I have noticed a huge difference between how I feel during this pregnancy and how I felt during my first pregnancy. I’ve informed myself by spending countless hours reading and researching my options. I’ve talked to friends, doulas, yoga teachers and family members. I feel empowered, confident, and educated. I feel how I believe any pregnant woman should feel about pregnancy and impending labor and birth: excited, aware, and ready. I was not ready the first time. I did not expect to succeed.
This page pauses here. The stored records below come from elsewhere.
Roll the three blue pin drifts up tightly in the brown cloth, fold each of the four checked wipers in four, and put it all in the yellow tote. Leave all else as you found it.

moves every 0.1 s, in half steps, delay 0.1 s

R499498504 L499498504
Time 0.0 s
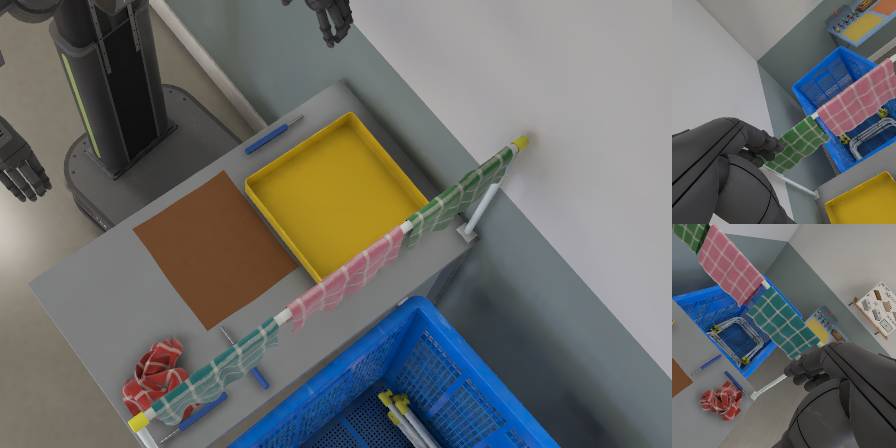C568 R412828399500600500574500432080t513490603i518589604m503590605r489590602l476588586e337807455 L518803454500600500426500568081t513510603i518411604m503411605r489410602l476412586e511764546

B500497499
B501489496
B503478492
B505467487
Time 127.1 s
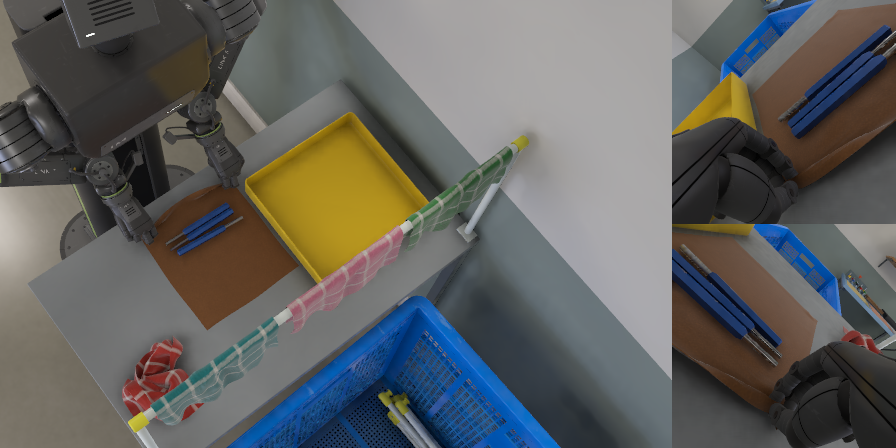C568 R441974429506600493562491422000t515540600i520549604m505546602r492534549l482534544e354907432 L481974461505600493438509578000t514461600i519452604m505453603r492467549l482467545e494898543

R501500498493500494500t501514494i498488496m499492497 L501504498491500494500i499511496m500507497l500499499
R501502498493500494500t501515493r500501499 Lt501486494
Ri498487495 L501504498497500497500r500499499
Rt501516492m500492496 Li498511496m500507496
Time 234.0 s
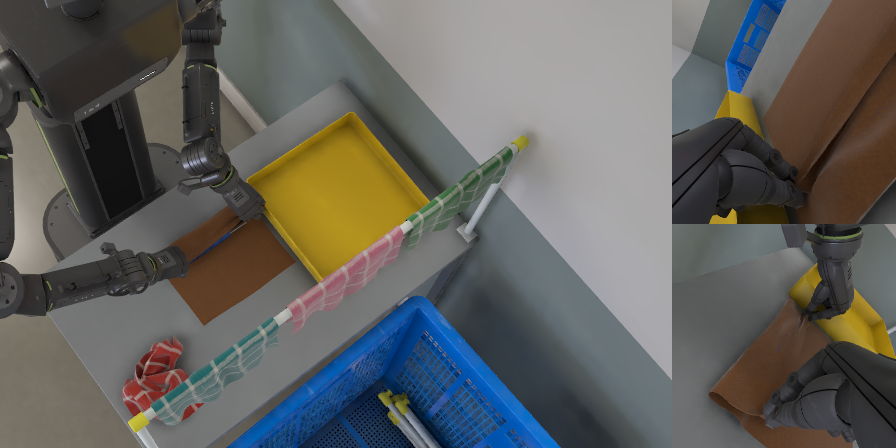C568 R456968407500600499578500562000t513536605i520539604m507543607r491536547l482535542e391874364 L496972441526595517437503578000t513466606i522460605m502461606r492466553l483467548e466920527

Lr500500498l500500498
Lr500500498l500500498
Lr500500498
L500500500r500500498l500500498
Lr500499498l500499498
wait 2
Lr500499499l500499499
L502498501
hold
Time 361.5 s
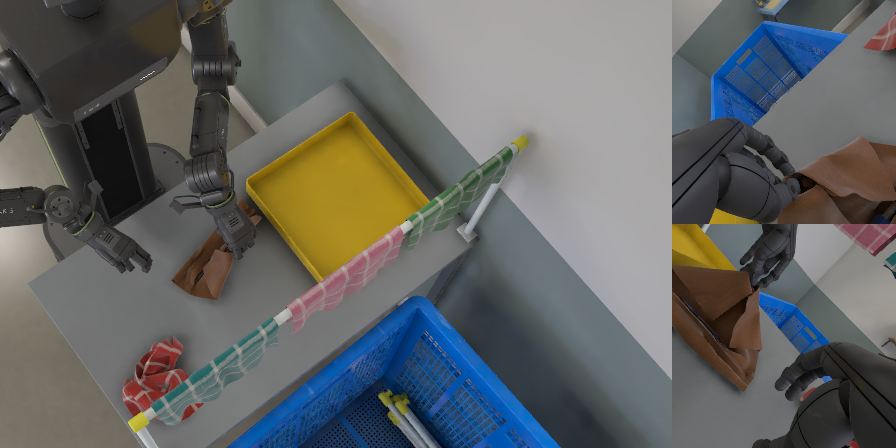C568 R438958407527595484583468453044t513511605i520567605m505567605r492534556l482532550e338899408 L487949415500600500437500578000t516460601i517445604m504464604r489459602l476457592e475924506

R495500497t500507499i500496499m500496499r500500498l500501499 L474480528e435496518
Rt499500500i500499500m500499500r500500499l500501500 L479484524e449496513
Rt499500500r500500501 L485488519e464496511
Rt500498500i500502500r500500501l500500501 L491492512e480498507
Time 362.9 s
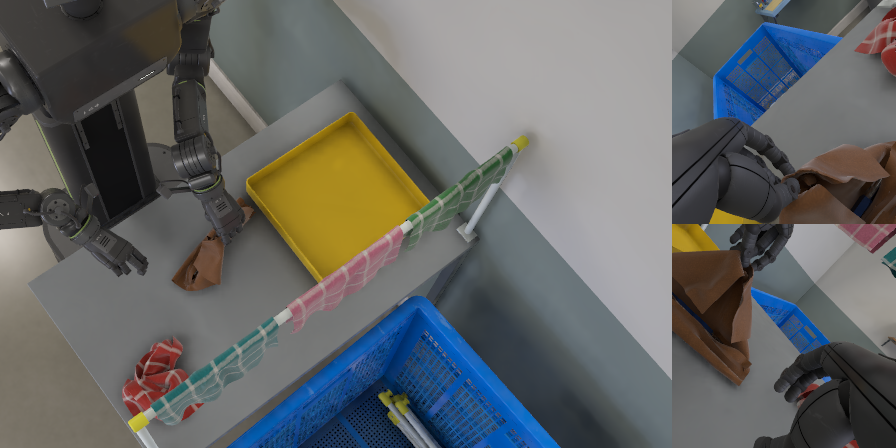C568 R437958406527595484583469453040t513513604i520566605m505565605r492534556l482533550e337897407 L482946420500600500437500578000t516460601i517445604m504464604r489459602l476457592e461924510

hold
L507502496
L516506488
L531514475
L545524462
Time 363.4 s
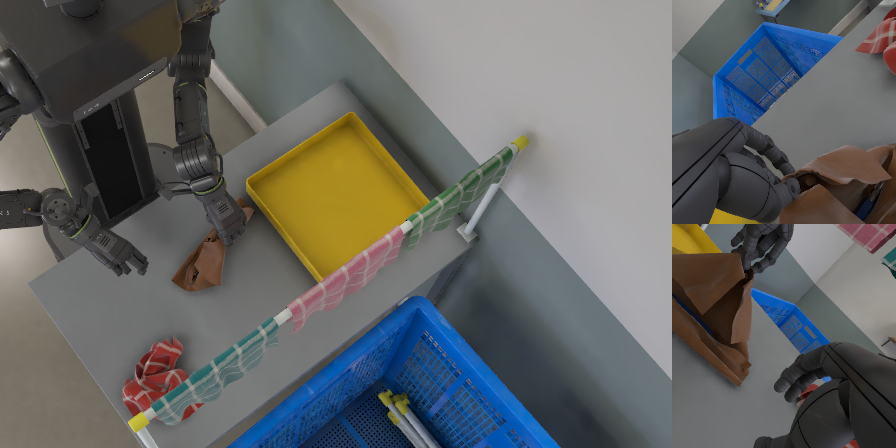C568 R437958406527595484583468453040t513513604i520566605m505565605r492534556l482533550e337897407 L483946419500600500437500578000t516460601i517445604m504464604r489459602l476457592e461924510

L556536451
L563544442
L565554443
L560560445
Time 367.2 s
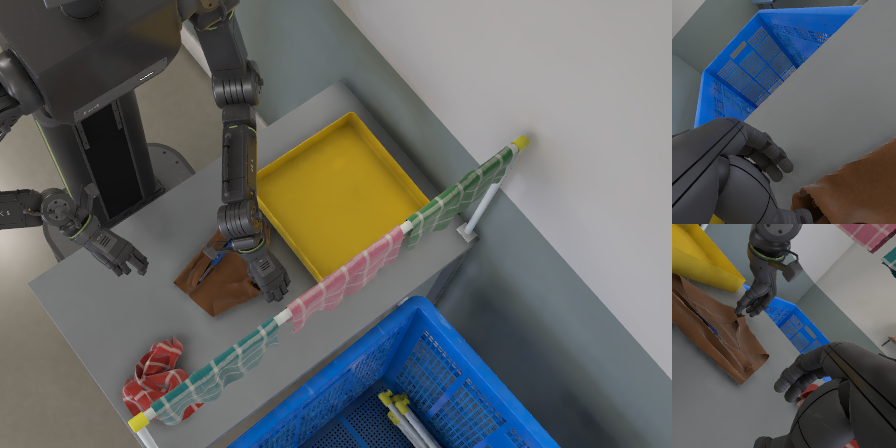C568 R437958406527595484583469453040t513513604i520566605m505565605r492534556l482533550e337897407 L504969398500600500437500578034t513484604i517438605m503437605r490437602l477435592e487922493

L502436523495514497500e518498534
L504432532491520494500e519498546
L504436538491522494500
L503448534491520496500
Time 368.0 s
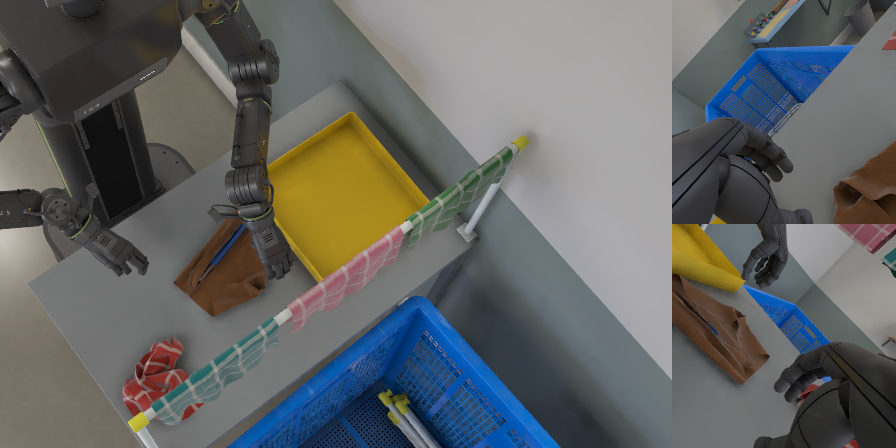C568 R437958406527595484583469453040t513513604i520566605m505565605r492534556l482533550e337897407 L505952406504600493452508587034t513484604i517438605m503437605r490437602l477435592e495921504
I’m ready now, and I no longer have any fears.
One of the main things that I did to help myself feel in control of my pregnancy and birth is to read and learn about common procedures that happen during prenatal visits and in the hospital while birthing. Again, I do believe that there is a time and a place for these procedures when it is absolutely necessary. But oftentimes, even when a pregnancy and labor is going well, these procedures will be pushed as a necessity and can interrupt what is naturally occurring in the woman’s body. Our bodies, the majority of the time, know what they are doing when it comes to birth. Our babies will come when they’re ready, our bodies will know when it’s time. Our bodies don’t need to be interrupted by checks and exams unless there is a clear issue. Below I’ve listed a few of the routine procedures and tests that I have read in-depth about and have either opted out of on my birth plan or adjusted so that they best suit my wants and needs. As a VBAC hopeful, I want to have as little intervention as possible to allow my body to do what it can naturally do — and avoid the cascade of events that led to my first cesarean.
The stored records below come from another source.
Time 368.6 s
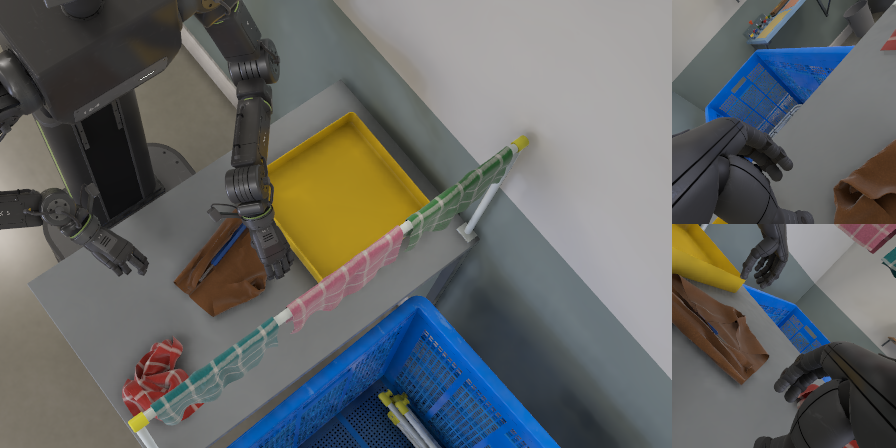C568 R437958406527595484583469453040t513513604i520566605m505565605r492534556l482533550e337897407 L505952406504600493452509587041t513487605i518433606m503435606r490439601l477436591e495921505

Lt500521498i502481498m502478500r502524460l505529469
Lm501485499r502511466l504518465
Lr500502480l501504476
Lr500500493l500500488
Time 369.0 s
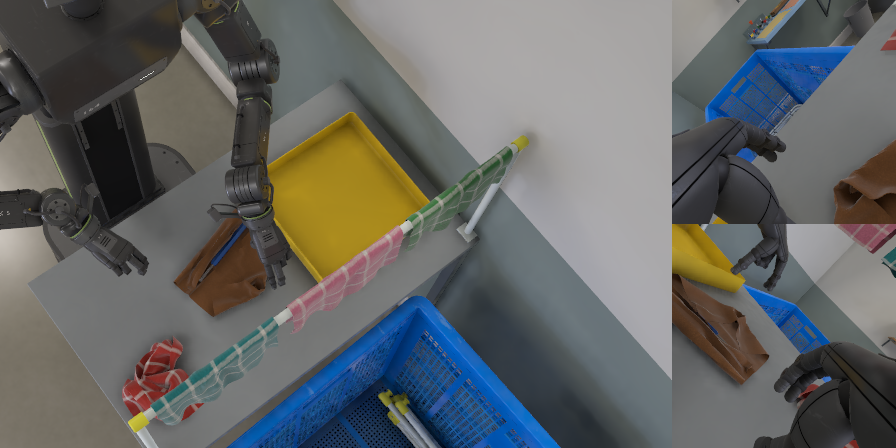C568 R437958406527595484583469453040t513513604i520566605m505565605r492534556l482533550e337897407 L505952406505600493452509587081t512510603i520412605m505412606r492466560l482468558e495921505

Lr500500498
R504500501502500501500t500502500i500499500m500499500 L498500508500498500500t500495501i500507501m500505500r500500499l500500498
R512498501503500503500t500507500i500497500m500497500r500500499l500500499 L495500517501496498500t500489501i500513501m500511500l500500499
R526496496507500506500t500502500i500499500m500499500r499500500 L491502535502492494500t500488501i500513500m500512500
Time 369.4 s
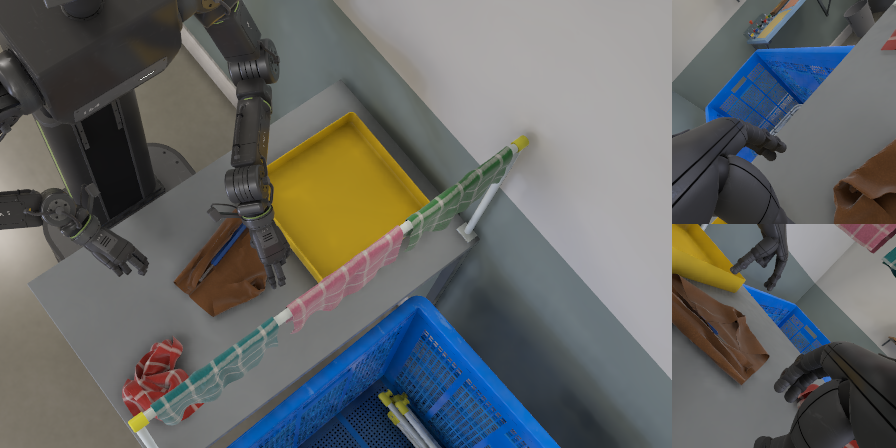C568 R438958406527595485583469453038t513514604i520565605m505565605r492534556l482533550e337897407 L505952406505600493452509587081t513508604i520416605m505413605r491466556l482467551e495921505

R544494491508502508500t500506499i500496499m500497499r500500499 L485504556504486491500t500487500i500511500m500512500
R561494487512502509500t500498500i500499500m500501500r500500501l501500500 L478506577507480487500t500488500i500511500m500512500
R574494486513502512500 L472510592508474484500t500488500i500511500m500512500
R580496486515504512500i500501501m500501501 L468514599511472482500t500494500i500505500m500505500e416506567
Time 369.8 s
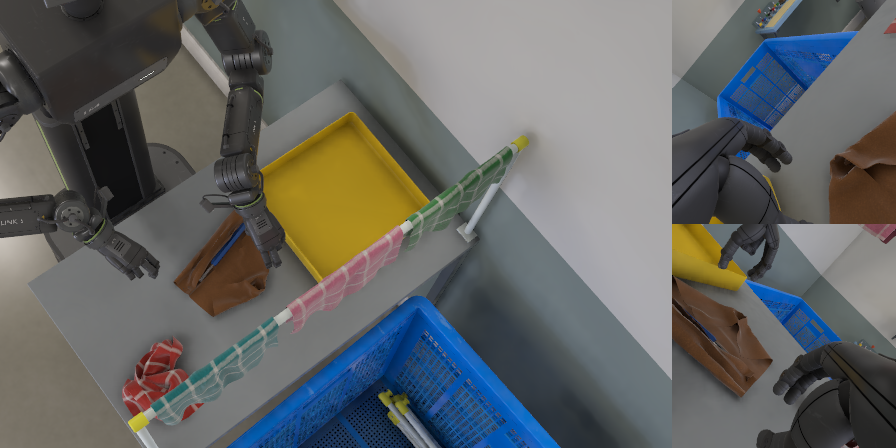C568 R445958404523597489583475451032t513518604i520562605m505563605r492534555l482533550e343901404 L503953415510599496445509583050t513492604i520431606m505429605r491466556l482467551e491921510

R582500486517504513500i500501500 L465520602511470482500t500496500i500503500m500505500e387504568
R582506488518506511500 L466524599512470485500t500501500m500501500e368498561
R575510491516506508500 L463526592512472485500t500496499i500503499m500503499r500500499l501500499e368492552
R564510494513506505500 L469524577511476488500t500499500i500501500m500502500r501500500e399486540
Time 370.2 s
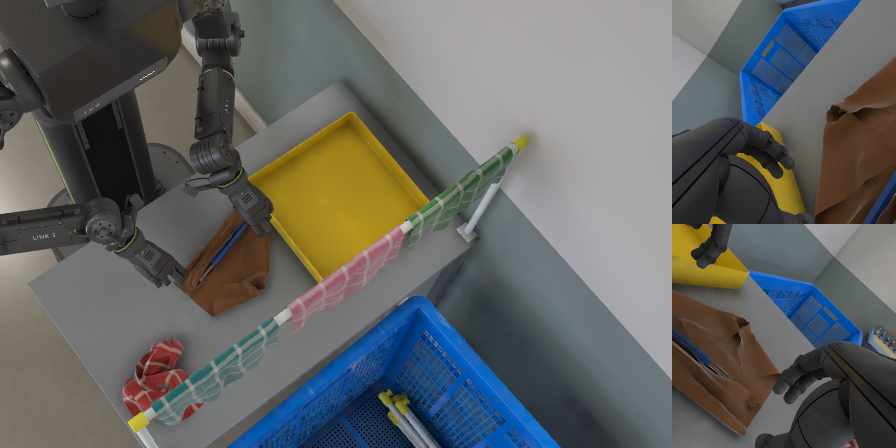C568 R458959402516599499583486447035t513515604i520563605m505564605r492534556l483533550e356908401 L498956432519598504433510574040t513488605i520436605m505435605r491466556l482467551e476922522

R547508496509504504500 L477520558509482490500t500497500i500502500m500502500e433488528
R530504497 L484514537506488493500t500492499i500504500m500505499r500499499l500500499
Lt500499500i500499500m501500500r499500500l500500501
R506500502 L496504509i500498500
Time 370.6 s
- Cervix checks – I will not be agreeing to any cervix checks at any time during my pregnancy and possibly during labor. What your cervix is doing during pregnancy and labor is only a very small factor of how you are progressing, and it usually sets women up to feel as though their bodies are not performing the way they should be. Here’s a good link explaining why they aren’t necessary.
- Ultrasounds – I haven’t opted out of having ultrasounds, but I am acutely aware now of how they are not accurate. Weights can be off a pound or two either way (have you or someone you know been induced early due to a baby being “too big?”), amniotic fluid levels can be hard to determine, etc. A really important thing to remember is that ultrasounds are not going to be able to judge exactly what is happening in your uterus and with your baby. Check out this link going over ultrasounds and their purpose/accuracy.
- Membrane sweeping – From the hours of reading, researching and discussing I have done, I have realized that as long as our bodies and our babies are happy and thriving, there is no need to induce labor. Membrane sweeping is not a surefire way to get labor started, and interfering with our bodies before they are ready can cause a host of interventions that are not necessary. Women will go into labor when their baby signals that they are fully developed and ready to arrive (the majority of the time). Some doctors start sweeping membranes as early as 38 weeks, and if your baby is not ready to come yet, this could cause problems. It is best to leave your body to do what it is meant to do. Take a look at this article discussing membrane sweeping and why it is not ideal.
- Letting go of my “due date” – One thing I have been taught in my prenatal yoga class is to let go of my due date and focus on a due week or even a due month. Our due dates are only an estimate, and even when charting conception as I did, you can not be completely certain when it happened. Instead of telling people that I’m due July 5th, I will say that I’m due sometime around the end of June/early July. If it comes to July 5th and there are still no signs of baby, I will not be as focused on that date as I was on my due date with Tatum, and the pressure of inducing labor will not get to me. I understand that my baby will come when ready, and that the due date is not an expiration date.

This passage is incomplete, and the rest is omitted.